9) Using a variable speed drill, insert BOTH wire into the chuck and tighten the chuck. Do not worry about damaging the wires in the chuck. The goal is to be able to pull on the wire while using the drill and they not slip out. IF done correctly, the two wire will have exactly equal length side by side as you pull up and back against the wire cable with the drill.

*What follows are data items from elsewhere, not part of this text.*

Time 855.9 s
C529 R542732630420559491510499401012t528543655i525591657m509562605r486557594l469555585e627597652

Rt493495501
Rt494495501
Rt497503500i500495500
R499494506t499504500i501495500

10) Using a very slow speed, turn on the drill and allow it to twist the two wire together. Take your time. If you go to fast, the twist will not spread down the cable evenly and concentrate at one end. It takes some time for the twisting to work its way down the length of the cable.

11) As you twist, the wire will get shorter start to pull you toward the eye hook end. That is OK as long as the cable remains taut during the twisting process.

12) You need to twist until you get about 2x the desire twist per foot. So if you want a final 3 twist per foot, you need to over twist to 6 twist per foot.

13) When you get a cable that is evenly over twisted, loosen the chuck. Watch out, it will slip out and spin wildly untwisting itself stopping at the desire twist per foot.

14) Cut off the damaged wire ends that were on the Eye hook and in the chuck. You now have a nice twisted cable to install.

Although this sounds complicated, it actually goes pretty fast and is easy to do.

12) HOW MUCH POWER DOES THE RC FILTER DRAW?

The Track RC filter (terminator/Snubber) Booster loading effect is minimal. Assuming one is using a 0.1uF ceramic capacitor and a 100Ohm resistor and a track voltage of 14V, it will consume about 0.25Watts (1/4Watt) average. The actual value will dynamically vary between 0.2W and 0.33W depending on the data pattern. The power consumed will be dissipated in the form of a heated resistor.

Notes:

1) You must use a 1/2 watt resistor for all scales HO or smaller which has track voltage of 14V or less. A 1/4W resistor will get to hot.

2) You must use a 1 Watt resistor for all scales larger than HO since the track voltage is typically 16V or higher.

3) The capacitor will get warm from the heat coming from the resistor it is attached to. It does not get hot by itself unless it is defective.

If you want to know background of how this answer was determined. See section 15.